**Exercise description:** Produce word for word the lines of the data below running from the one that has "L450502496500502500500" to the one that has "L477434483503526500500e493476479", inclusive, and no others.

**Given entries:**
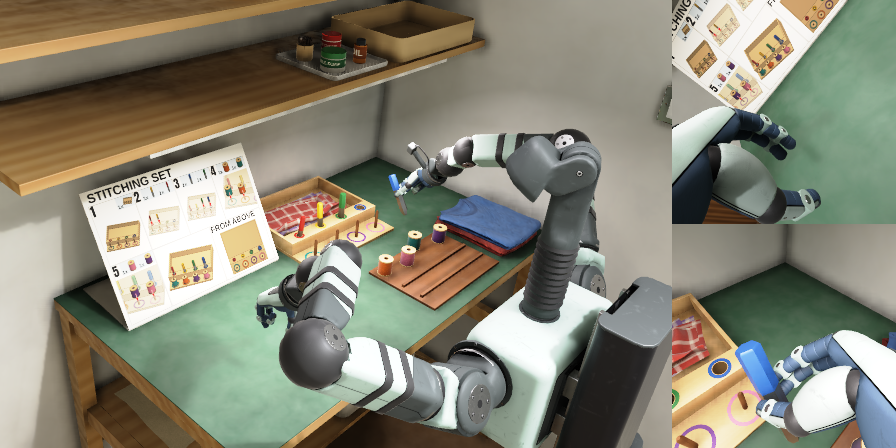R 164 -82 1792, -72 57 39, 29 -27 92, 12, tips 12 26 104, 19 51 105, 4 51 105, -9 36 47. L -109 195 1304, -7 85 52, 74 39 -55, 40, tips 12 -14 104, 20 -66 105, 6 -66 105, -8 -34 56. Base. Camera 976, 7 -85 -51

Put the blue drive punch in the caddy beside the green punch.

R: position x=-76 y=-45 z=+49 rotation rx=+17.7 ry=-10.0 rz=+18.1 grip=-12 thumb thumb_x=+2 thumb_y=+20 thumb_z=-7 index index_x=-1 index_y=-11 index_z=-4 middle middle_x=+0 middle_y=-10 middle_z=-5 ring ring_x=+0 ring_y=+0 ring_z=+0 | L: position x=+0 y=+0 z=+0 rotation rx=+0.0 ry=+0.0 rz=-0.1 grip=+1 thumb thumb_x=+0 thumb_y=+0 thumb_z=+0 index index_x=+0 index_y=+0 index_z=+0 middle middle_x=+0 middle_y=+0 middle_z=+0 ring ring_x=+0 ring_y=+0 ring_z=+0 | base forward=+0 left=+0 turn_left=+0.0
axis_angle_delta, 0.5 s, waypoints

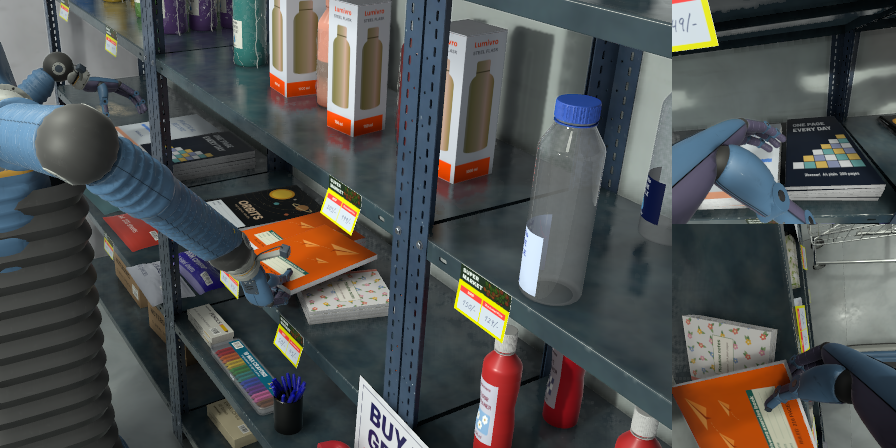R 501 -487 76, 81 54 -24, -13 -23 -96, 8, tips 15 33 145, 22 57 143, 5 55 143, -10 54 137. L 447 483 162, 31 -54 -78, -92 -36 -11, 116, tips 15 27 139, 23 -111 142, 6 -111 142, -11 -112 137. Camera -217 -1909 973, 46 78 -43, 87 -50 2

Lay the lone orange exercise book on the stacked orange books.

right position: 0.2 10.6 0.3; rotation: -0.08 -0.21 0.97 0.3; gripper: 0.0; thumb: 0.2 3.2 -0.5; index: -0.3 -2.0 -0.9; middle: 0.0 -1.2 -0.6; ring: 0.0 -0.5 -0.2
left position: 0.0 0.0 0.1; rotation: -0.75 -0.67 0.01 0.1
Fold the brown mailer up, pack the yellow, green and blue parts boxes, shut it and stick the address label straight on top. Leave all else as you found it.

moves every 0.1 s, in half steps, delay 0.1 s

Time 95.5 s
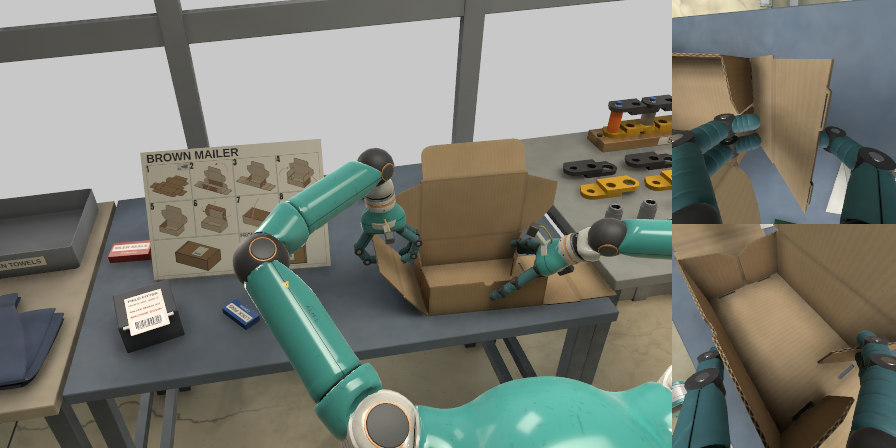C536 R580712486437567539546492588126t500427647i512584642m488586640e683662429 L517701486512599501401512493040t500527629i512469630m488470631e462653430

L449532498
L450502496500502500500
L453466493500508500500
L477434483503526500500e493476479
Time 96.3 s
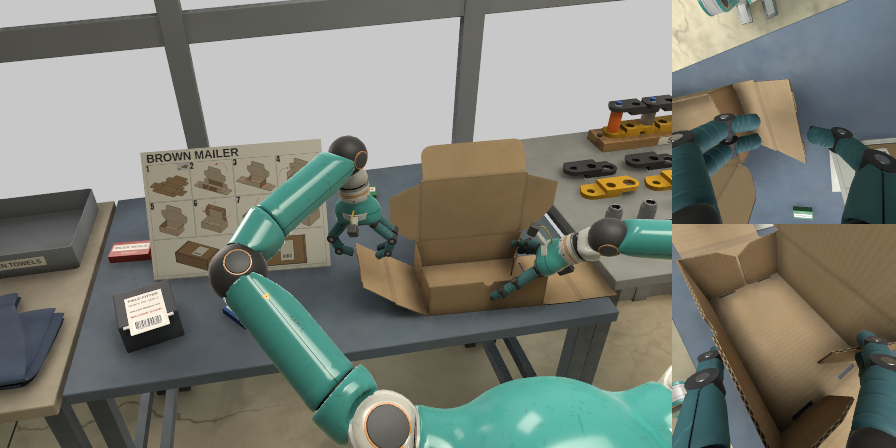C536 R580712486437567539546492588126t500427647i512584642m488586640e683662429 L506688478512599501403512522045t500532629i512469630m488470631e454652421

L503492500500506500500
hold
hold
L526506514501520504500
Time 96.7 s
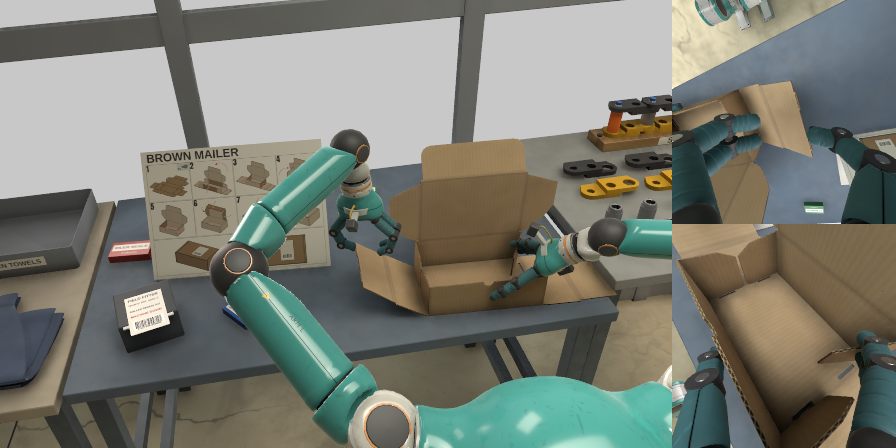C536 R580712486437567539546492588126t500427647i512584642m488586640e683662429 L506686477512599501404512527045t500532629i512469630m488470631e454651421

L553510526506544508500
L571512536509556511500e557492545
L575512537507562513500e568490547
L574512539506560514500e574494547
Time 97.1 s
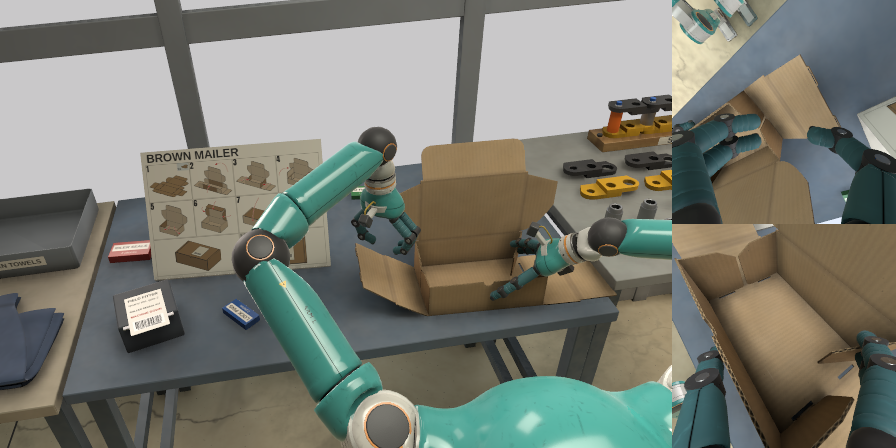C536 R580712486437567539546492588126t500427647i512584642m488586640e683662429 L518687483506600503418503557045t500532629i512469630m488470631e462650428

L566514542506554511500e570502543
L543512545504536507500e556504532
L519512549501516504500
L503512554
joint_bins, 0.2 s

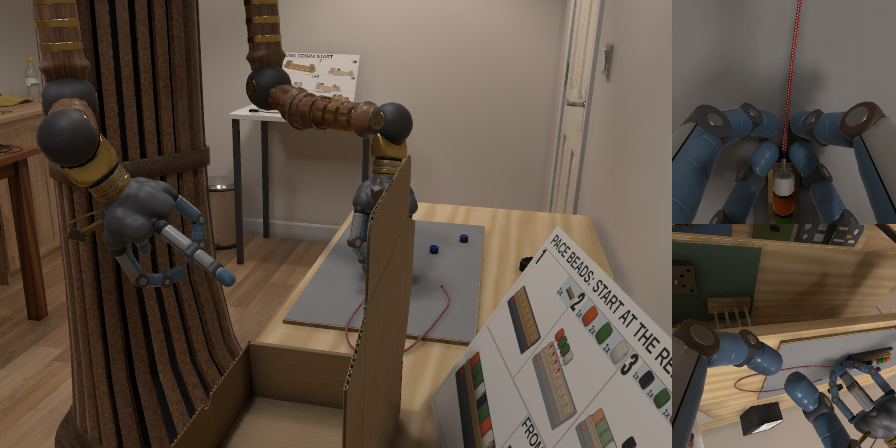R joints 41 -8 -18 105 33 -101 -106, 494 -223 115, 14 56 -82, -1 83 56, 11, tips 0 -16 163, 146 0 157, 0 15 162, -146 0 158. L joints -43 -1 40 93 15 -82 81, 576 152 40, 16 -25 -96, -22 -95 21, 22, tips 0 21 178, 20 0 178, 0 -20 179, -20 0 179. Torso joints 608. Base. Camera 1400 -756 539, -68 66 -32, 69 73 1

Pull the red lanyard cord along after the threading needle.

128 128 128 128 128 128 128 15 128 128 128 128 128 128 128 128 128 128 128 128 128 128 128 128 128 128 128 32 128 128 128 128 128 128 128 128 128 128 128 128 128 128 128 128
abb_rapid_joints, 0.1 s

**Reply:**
L450502496500502500500
L453466493500508500500
L477434483503526500500e493476479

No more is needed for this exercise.